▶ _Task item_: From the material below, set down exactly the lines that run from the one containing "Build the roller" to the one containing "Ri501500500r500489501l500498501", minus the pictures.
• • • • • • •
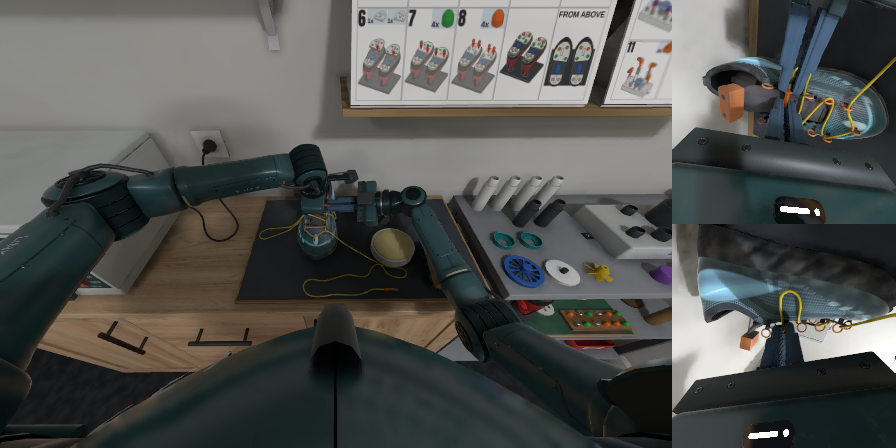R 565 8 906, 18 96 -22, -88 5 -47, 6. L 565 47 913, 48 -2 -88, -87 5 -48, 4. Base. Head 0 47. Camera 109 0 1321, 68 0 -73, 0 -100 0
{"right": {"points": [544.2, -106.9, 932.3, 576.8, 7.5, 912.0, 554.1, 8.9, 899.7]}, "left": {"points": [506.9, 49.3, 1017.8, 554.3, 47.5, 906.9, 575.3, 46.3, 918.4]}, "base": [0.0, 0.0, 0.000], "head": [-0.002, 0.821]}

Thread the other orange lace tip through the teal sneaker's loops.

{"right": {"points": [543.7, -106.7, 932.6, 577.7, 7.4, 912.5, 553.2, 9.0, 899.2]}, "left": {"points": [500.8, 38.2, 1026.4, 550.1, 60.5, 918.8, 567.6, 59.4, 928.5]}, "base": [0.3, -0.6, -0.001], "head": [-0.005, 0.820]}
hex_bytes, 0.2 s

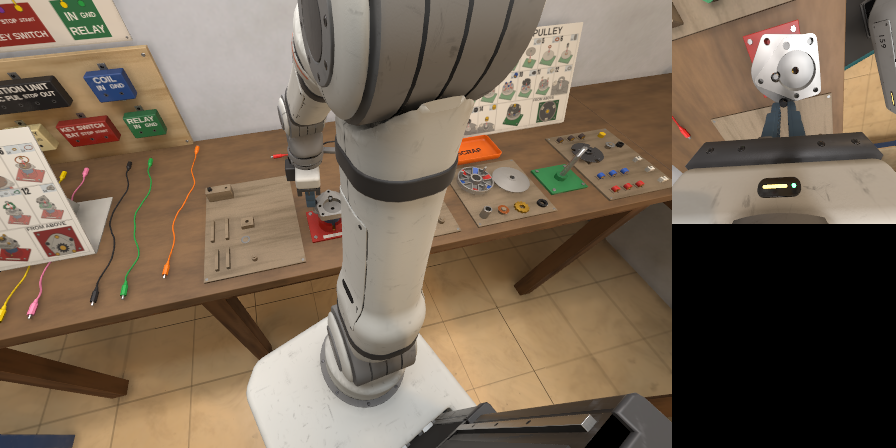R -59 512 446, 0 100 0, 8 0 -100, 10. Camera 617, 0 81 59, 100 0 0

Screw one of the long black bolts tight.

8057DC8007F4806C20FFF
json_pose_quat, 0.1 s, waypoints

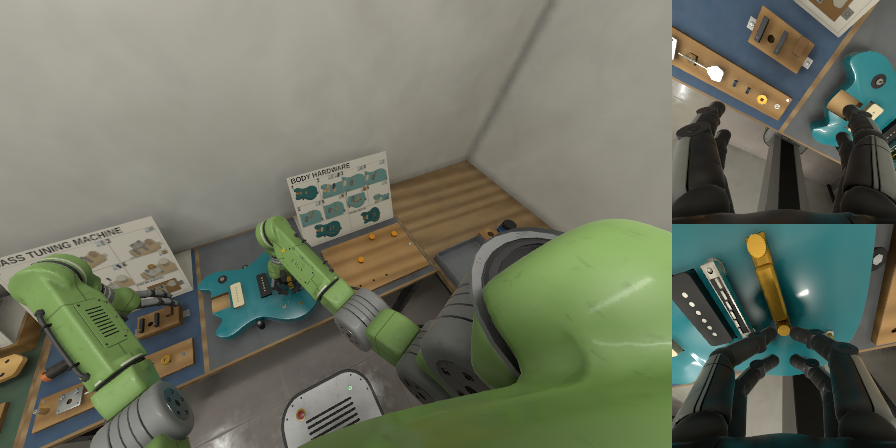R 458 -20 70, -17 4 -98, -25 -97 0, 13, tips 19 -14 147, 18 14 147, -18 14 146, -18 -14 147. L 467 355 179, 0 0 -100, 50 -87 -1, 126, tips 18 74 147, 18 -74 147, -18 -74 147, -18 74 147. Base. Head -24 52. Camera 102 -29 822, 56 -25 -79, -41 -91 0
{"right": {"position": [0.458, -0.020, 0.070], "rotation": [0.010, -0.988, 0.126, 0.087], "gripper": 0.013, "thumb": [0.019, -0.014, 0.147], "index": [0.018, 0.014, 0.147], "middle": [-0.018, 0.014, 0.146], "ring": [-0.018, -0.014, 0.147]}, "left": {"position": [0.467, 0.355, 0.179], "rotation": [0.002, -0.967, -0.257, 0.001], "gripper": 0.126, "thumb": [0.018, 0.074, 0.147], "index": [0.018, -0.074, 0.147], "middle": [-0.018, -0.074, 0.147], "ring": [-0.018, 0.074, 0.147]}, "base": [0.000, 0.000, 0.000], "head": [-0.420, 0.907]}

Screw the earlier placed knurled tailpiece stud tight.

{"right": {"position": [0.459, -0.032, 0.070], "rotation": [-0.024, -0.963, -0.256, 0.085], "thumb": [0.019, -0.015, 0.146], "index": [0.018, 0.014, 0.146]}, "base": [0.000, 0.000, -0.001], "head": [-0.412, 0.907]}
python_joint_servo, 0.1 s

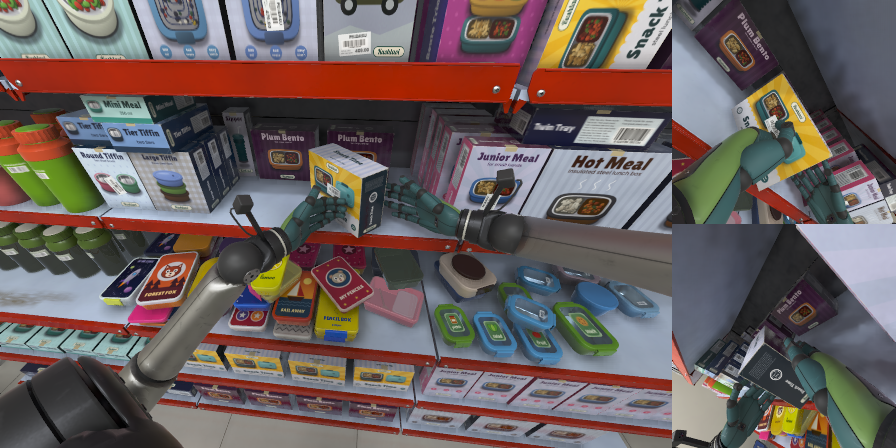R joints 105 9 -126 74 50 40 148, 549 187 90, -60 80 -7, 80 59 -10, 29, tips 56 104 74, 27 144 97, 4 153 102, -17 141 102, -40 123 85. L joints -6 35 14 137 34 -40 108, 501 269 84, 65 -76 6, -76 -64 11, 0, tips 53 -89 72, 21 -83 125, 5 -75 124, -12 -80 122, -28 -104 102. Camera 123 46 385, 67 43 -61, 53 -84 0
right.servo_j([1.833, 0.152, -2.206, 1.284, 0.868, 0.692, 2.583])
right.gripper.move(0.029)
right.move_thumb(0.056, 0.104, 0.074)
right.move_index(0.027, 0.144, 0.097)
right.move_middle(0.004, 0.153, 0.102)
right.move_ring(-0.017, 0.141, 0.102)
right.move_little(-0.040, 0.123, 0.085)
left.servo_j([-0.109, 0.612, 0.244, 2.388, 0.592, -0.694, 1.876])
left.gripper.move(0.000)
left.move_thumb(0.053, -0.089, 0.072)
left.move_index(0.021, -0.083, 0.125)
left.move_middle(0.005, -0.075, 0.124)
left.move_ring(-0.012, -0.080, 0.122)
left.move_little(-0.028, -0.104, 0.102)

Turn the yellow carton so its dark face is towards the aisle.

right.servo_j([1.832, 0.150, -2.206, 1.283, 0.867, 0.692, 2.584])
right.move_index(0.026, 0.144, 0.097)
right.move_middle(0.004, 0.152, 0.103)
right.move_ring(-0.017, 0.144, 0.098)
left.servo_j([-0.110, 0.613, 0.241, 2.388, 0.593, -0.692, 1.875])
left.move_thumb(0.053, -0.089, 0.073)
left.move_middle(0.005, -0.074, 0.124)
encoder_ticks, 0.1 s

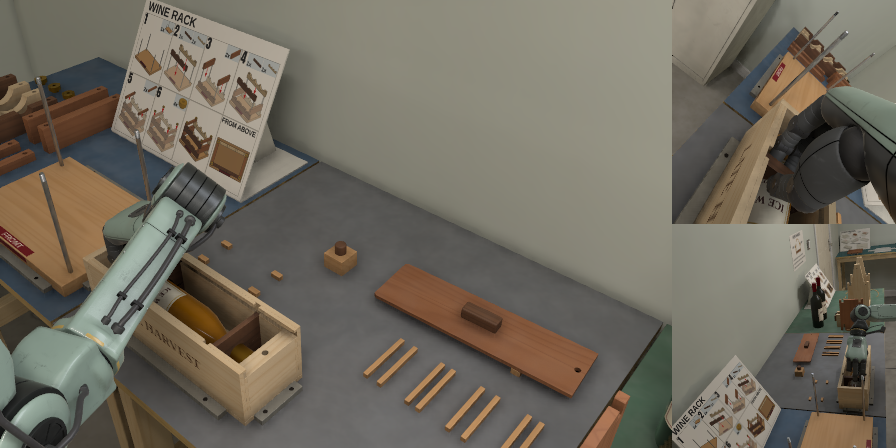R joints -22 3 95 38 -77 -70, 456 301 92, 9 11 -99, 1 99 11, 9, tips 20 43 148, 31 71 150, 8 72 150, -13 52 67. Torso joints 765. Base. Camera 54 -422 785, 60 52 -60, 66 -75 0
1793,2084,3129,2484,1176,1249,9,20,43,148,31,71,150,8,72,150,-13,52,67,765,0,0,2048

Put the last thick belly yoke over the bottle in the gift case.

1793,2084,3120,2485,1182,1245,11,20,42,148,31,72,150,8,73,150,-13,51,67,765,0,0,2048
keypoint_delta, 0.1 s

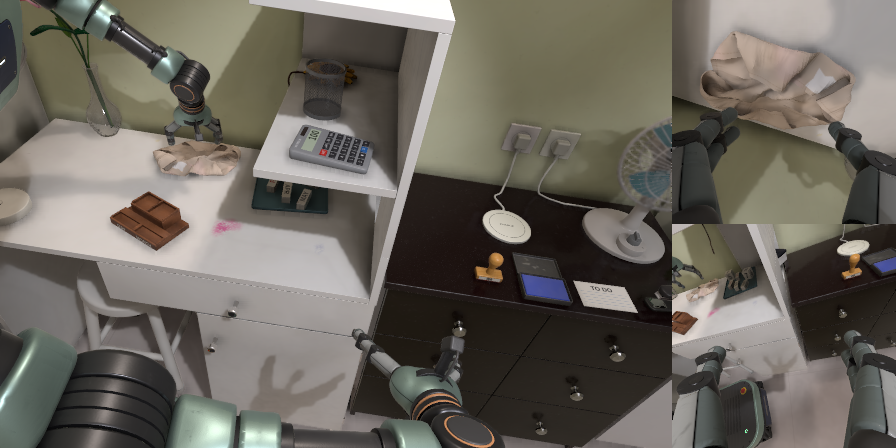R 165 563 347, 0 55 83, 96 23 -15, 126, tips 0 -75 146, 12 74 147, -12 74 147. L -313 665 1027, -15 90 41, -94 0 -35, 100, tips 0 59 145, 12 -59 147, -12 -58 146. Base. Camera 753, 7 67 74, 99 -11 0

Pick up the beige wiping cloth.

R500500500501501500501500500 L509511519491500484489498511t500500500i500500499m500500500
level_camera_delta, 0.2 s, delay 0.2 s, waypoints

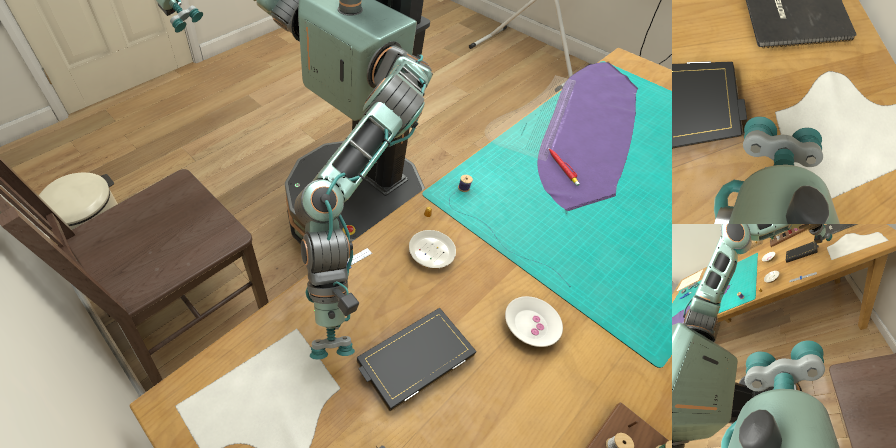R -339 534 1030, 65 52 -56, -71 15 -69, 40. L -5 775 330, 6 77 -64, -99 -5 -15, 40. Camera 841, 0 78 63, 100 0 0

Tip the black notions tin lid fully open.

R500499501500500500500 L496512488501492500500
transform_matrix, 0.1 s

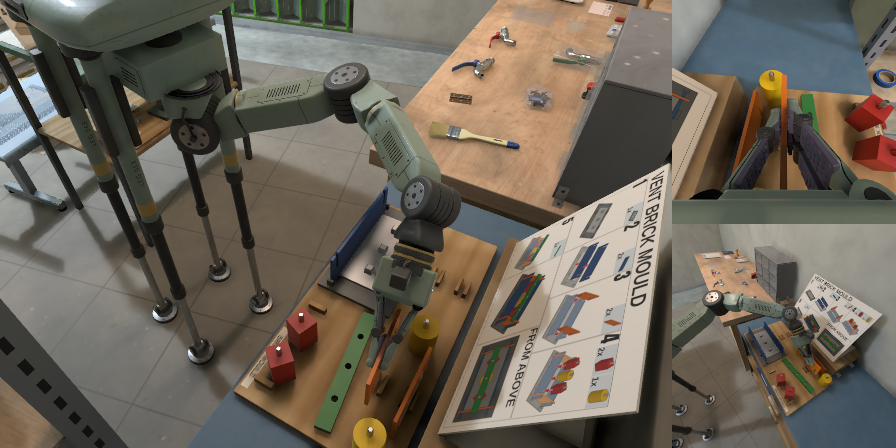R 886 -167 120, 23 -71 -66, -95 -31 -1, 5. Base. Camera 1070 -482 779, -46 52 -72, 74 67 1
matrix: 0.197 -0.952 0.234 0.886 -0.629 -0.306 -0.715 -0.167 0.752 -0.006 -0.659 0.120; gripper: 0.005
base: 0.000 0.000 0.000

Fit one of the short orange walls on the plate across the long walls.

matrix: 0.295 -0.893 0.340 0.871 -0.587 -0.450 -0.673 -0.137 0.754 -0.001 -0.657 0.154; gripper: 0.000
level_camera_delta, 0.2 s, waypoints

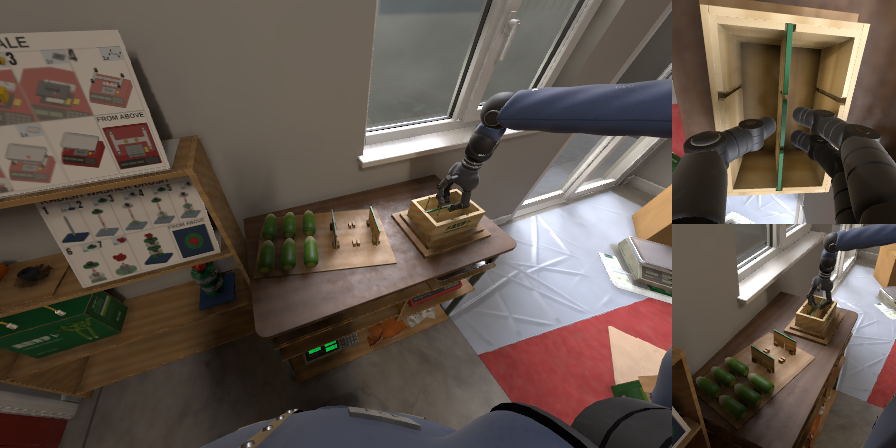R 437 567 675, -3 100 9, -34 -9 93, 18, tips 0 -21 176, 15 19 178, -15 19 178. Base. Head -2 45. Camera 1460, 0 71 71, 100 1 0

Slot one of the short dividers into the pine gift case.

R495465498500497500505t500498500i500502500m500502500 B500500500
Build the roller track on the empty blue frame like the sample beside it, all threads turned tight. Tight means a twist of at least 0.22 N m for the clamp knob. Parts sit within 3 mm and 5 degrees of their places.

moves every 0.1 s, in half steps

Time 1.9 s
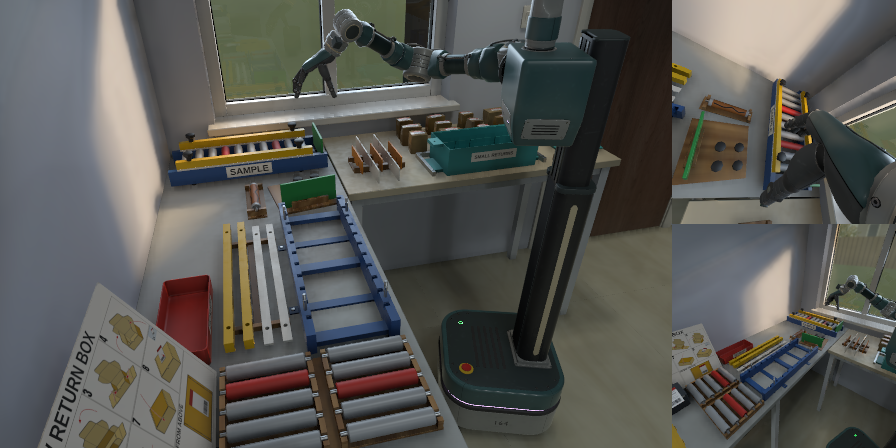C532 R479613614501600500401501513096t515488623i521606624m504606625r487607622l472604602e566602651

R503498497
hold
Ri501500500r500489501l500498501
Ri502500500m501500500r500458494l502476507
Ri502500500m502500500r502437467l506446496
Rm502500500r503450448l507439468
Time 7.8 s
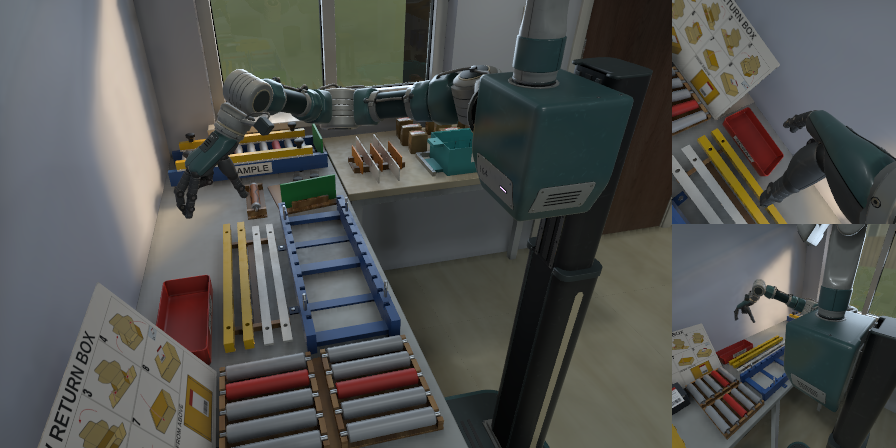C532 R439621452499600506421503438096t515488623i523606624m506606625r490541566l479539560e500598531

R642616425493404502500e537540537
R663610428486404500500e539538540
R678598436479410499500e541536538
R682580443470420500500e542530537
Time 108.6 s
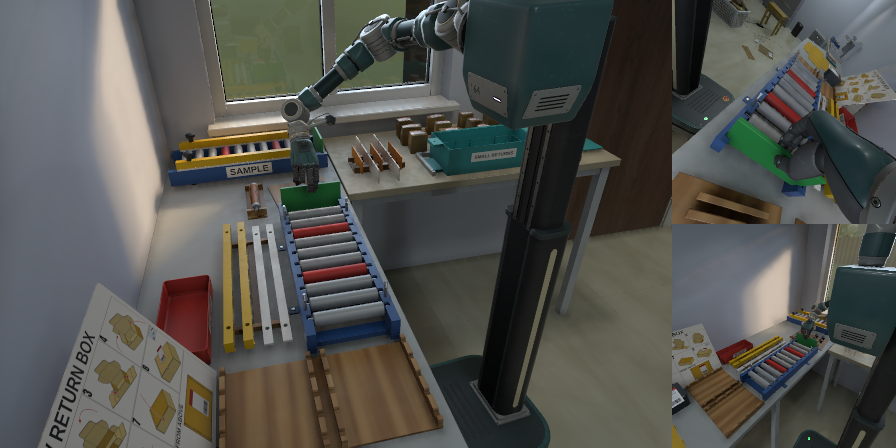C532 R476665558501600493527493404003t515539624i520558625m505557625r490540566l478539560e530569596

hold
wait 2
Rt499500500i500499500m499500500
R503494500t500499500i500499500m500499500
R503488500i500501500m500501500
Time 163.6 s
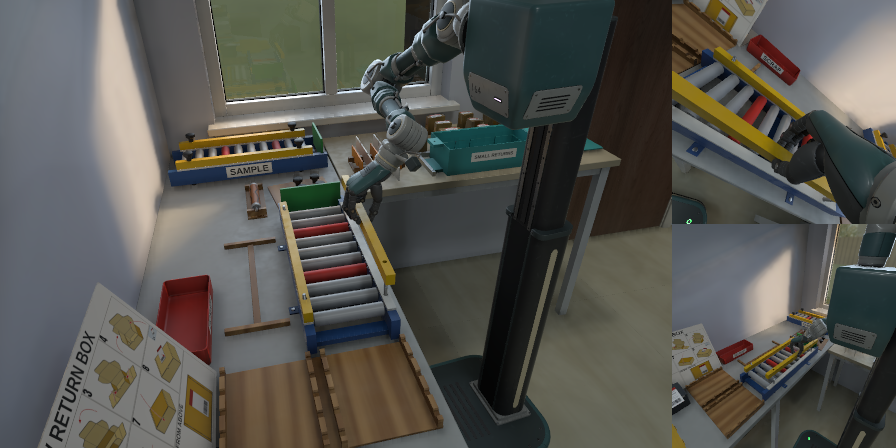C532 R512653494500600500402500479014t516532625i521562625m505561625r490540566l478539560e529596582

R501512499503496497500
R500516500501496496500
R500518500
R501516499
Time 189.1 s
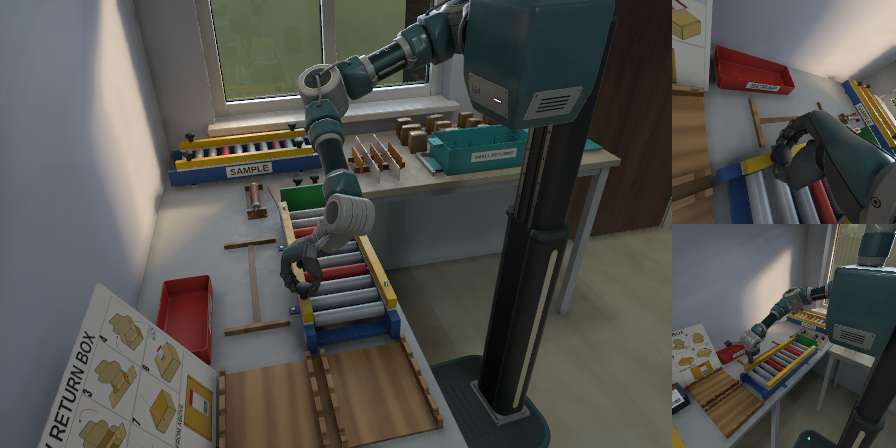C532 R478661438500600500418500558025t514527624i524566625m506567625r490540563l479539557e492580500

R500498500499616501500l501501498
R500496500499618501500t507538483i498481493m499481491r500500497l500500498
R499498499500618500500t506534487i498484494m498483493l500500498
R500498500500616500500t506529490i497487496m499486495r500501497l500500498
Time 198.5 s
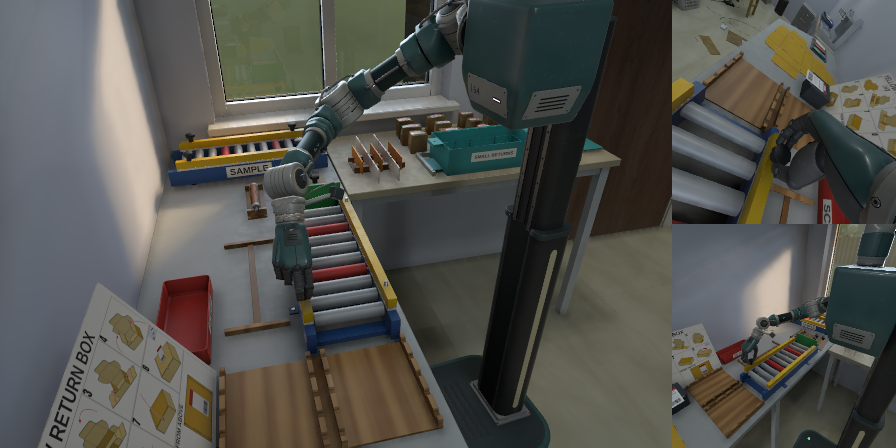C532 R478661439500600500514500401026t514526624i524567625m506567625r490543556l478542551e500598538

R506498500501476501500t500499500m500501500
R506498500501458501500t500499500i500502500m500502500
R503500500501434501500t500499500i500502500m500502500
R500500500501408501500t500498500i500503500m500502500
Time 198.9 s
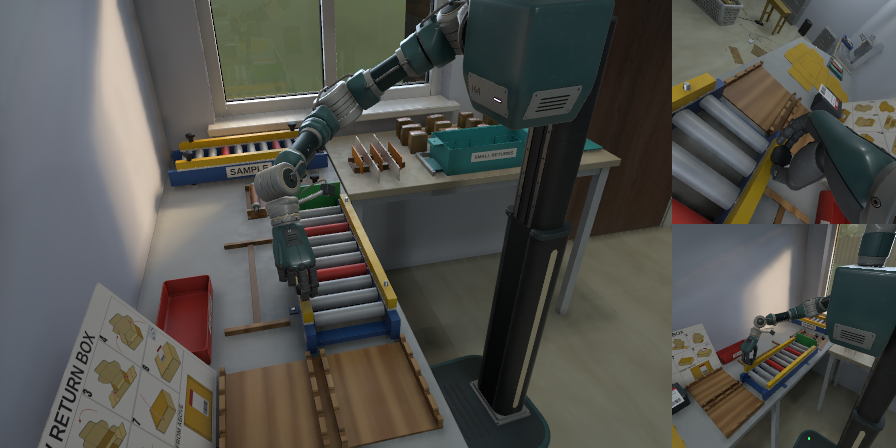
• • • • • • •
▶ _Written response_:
Build the roller track on the empty blue frame like the sample beside it, all threads turned tight. Tight means a twist of at least 0.22 N m for the clamp knob. Parts sit within 3 mm and 5 degrees of their places.

moves every 0.1 s, in half steps

Time 1.9 s
C532 R479613614501600500401501513096t515488623i521606624m504606625r487607622l472604602e566602651

R503498497
hold
Ri501500500r500489501l500498501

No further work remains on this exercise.